In this study, we sub-grouped genes into the major GO categories and further tested the “tissue-driven” hypothesis. Our result has shown that, in most of the situations, the tissue-specific constraints are also reflected in the individual GO categories. This is particular obvious in the neural tissues and the hormone-related tissues. The mean tissue expression distances in the neural tissues, such as pituitary (pi), amygdala (ad), hypothalamus (hp), and cerebellum (cb), are always among the lowest in most of the GO categories examined. Meanwhile, the mean tissue expression distance in the hormone-related tissues, such as pancreas (pc) and thyroid (tr), are always among the highest, also in most of the GO categories examined. This has shown that the tissue-specific stabilizing constraint is not dominated by genes in particular GO categories. The tissue-specific stabilizing constraint is more likely to be governed on more general levels, such as the interaction between the tissues (adult or embryonic) or the physiological structure of the tissues.

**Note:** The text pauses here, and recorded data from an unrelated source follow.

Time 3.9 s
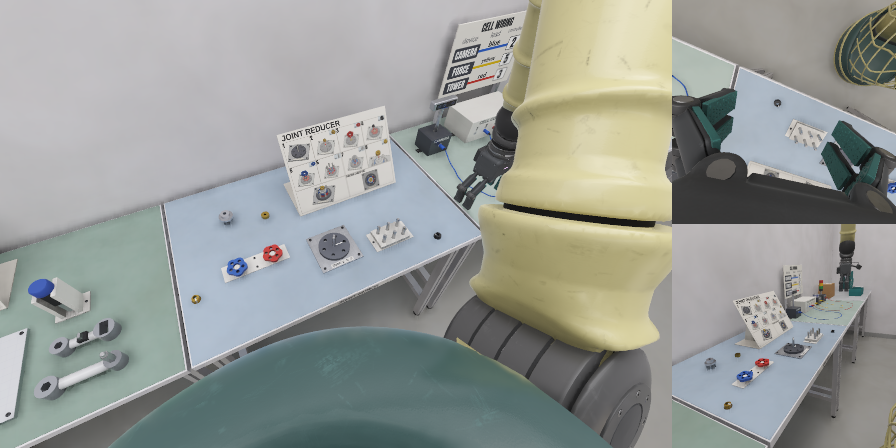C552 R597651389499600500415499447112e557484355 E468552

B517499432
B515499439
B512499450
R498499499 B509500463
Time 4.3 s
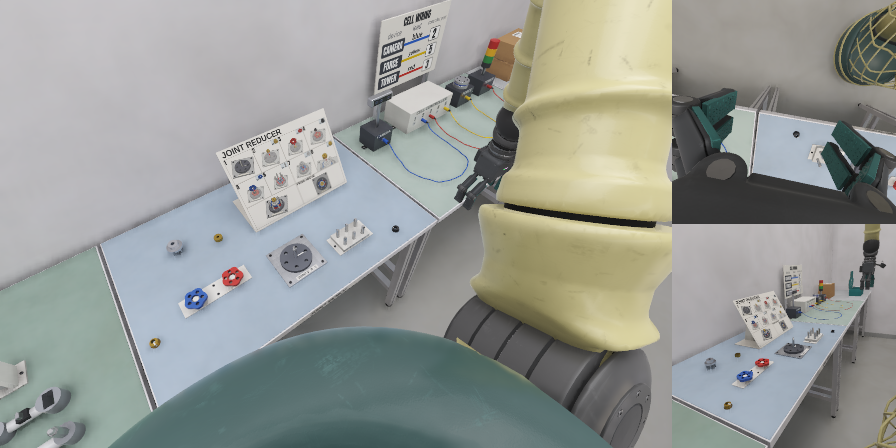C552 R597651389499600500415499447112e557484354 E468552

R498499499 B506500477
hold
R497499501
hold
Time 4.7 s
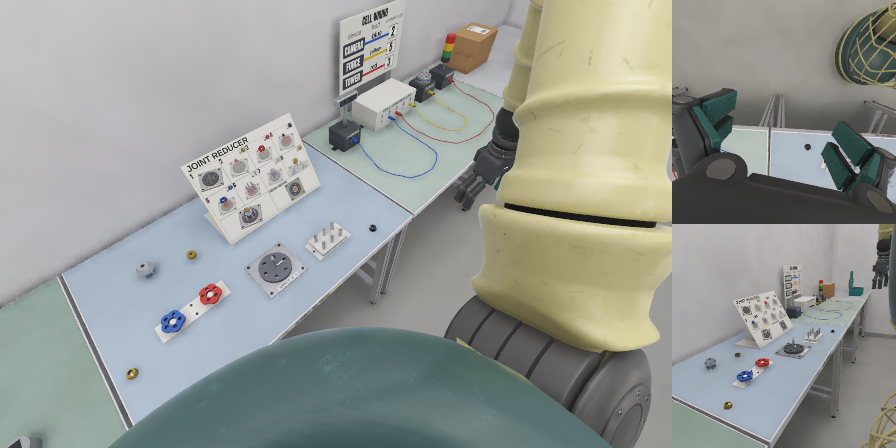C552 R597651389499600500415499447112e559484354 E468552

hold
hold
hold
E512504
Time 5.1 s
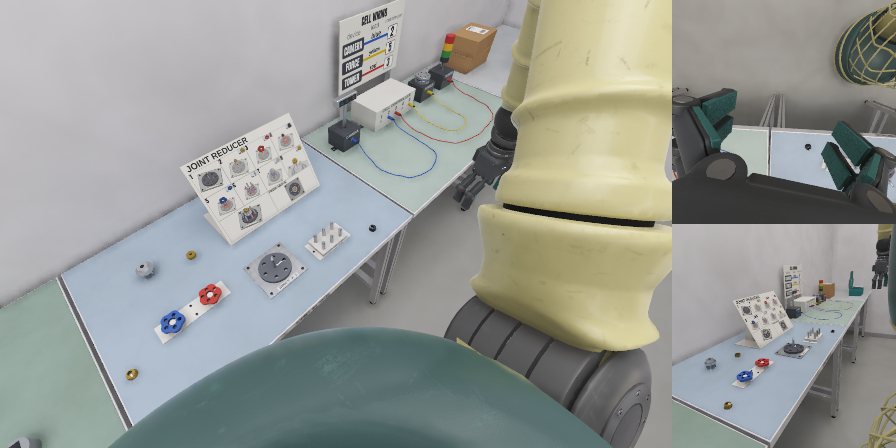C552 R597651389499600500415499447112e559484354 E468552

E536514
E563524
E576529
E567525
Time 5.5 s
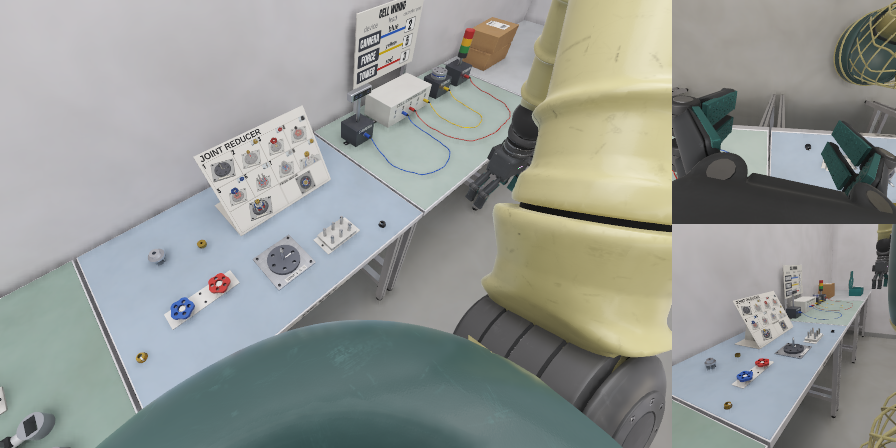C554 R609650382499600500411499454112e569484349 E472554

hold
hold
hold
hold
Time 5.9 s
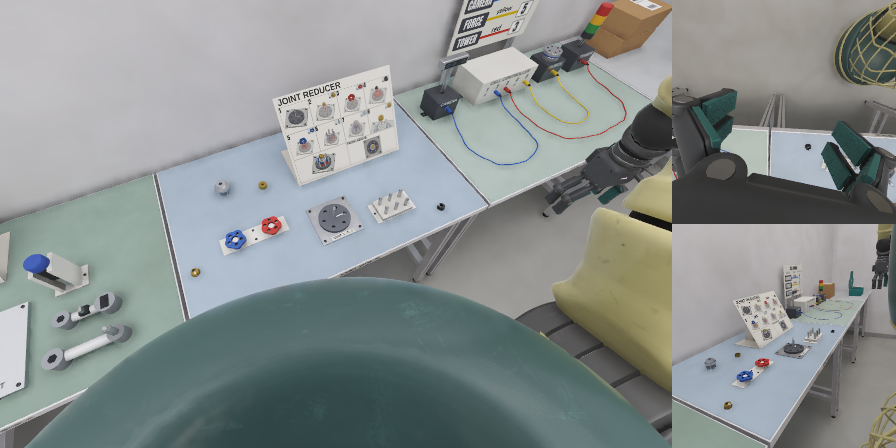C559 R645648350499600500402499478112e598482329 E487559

On the other hand, in some GO categories, the mean tissue expression distance showed interesting deviation from the general distribution between human and mouse, for example, the increased mean tissue expression distances in the “Structural molecule” category in the tissue of tongue, and in the “catalytic activity” category in the tissue of liver. This shows that in particular tissue and in particular GO category, potential indications of positive selection do exist between species. However, we have not found such indicative deviations in neural tissues in the GO categories. This has shown that the constraint on gene expression variance in the neural tissue is particularly strong. This is contradictory to the vast phenotypical differences in these tissues between human and mouse. However, since all the expression data are from adult tissues, it is possible that divergence in expression among these tissues may be profound in other developmental stages, such as embryogenesis. The tissue-specific stabilizing constraints we shown here and in the previous report7 are based on the adult tissue, although the whole set of methods can be readily applied to tissues in other developmental stages once the data is available.